Still, we can tell that this is an ‘mbr’ layout:
Device Boot Start End Sectors Size Id Type
/dev/sda1 2048 230000000 229997953 109.7G 83 Linux
/dev/sda2 230000640 234441647 4441008 2.1G 82 Linux
swap / Solaris
^^^^^^^^^^^^^^^^^^^^^^^
But all the new installations on other two notebooks with the
same layout do not work.
They aren't the same: the one in your screenshot is a completely
different ‘gpt’ layout.
Hence my unanswered question:
Did you create this layout manually? If so, why?
Although now I suspect there was no reason and that the installer
isn't to blame.
So you can either:
- throw away your existing layout and create new MBR disklabel.

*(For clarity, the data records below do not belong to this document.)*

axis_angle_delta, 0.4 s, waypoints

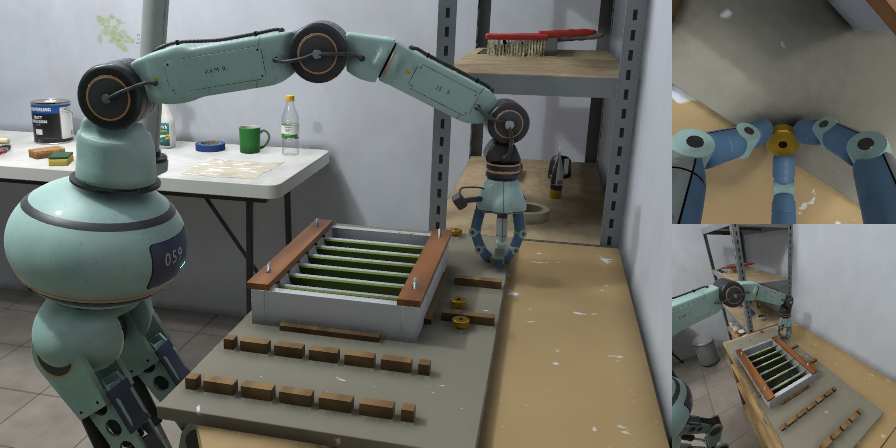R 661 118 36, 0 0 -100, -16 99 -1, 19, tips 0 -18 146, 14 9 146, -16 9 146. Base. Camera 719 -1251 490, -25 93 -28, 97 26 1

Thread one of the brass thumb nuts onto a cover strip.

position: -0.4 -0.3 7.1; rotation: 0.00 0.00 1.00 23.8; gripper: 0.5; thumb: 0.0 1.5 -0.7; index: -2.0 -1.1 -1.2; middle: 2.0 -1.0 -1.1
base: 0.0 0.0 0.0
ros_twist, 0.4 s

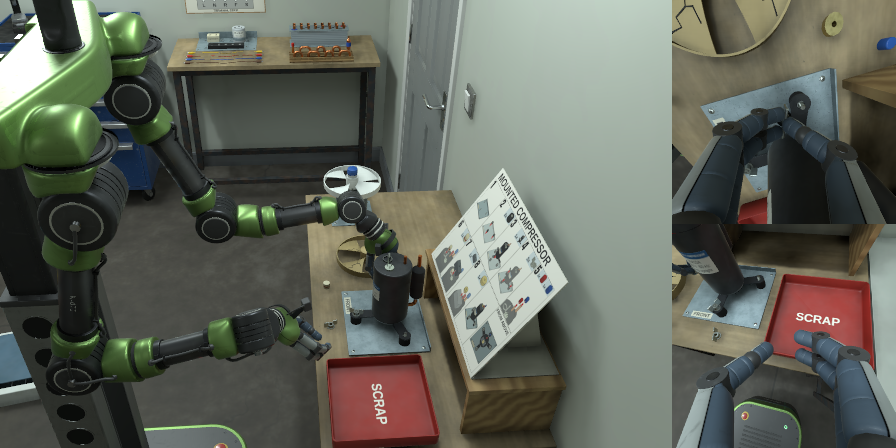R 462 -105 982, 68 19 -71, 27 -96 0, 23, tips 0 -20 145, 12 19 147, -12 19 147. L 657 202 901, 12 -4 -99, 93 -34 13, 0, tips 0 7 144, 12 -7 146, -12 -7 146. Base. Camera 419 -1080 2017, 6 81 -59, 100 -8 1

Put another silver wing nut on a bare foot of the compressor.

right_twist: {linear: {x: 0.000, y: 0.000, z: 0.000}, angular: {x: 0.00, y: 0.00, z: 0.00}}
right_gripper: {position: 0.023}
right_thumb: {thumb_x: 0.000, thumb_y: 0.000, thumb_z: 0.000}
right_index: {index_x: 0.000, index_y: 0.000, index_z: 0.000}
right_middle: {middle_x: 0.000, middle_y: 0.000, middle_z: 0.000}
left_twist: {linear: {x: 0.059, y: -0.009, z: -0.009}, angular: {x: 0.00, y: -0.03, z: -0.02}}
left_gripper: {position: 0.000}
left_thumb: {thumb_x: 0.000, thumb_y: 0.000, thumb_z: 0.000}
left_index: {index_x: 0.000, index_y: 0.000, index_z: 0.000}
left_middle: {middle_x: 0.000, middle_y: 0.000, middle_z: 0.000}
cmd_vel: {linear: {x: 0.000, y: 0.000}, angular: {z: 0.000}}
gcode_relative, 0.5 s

Your partitioning software will ask you or provide an option
somewhere. Since modern partitioning software leaves a huge gap
before the first partition, GRUB will nestle cosily into that
first unused ~MiB.
- keep it as GPT (it has some minor features MBR doesn't), and
create an additional GPT ‘BIOS boot partition’ as recommended
before. It only needs to be a few 100 KiB, so I use the space
before the first partition (= before the first megabyte; turning
off ‘alignment’ in your partitioning software). This tiny
partition is for use by GRUB, and GRUB alone: do not format or
mount it.
Both options work equally well, but you need to choose.